North American Indian childhood cirrhosis is a rare liver disorder that occurs in children. The liver malfunction causes yellowing of the skin and whites of the eyes (jaundice) in affected infants. The disorder worsens with age, progressively damaging the liver and leading to chronic, irreversible liver disease (cirrhosis) in childhood or adolescence. Unless it is treated with liver transplantation, North American Indian childhood cirrhosis typically causes life-threatening complications including liver failure.
North American Indian childhood cirrhosis has been found only in children of Ojibway-Cree descent in the Abitibi region of northwestern Quebec, Canada. At least 30 affected individuals from this population have been reported.
North American Indian childhood cirrhosis results from at least one known mutation in the UTP4 gene. This gene provides instructions for making a protein called cirhin, whose precise function is unknown. Within cells, cirhin is located in a structure called the nucleolus, which is a small region inside the nucleus where ribosomal RNA (rRNA) is produced. A chemical cousin of DNA, rRNA is a molecule that helps assemble protein building blocks (amino acids) into functioning proteins. Researchers believe that cirhin may play a role in processing rRNA. Studies also suggest that cirhin may function by interacting with other proteins.

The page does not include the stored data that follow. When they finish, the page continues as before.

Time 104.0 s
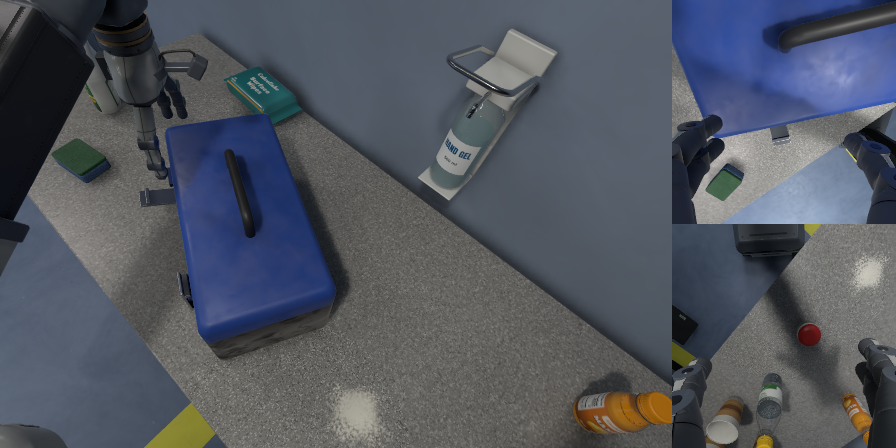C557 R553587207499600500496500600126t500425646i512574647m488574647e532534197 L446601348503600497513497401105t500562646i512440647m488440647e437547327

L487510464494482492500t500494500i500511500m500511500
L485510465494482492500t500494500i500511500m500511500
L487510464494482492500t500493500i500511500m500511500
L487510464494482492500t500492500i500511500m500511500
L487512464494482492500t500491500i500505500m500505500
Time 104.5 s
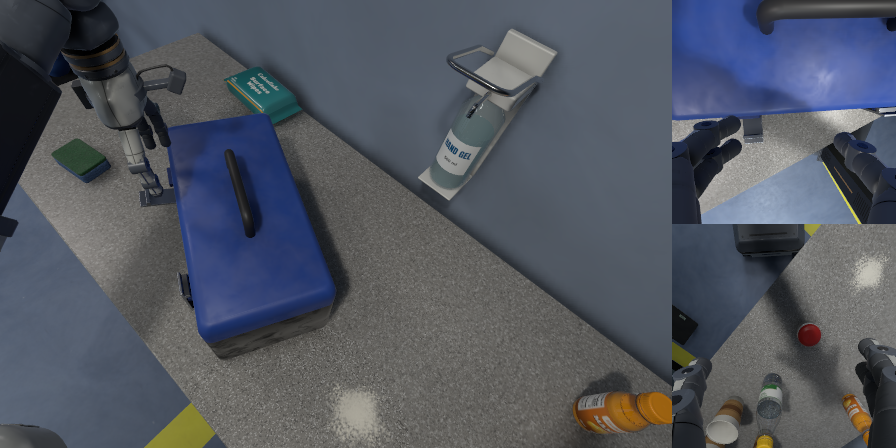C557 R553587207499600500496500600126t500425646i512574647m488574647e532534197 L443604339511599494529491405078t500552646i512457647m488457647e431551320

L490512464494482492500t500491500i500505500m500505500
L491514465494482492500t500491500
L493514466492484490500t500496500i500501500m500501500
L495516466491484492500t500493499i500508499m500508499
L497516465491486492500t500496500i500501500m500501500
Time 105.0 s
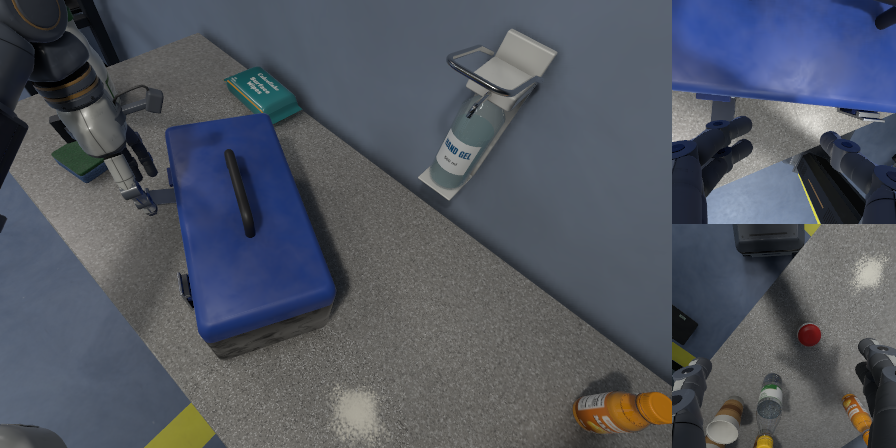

Cirhin is found in many different types of cells, so it is unclear why the effects of North American Indian childhood cirrhosis appear to be limited to the liver. Researchers are working to determine how a UTP4 gene mutation causes the progressive liver damage characteristic of this disorder.
This condition is inherited in an autosomal recessive pattern, which means both copies of the gene in each cell have mutations. The parents of an individual with an autosomal recessive condition each carry one copy of the mutated gene, but they typically do not show signs and symptoms of the condition.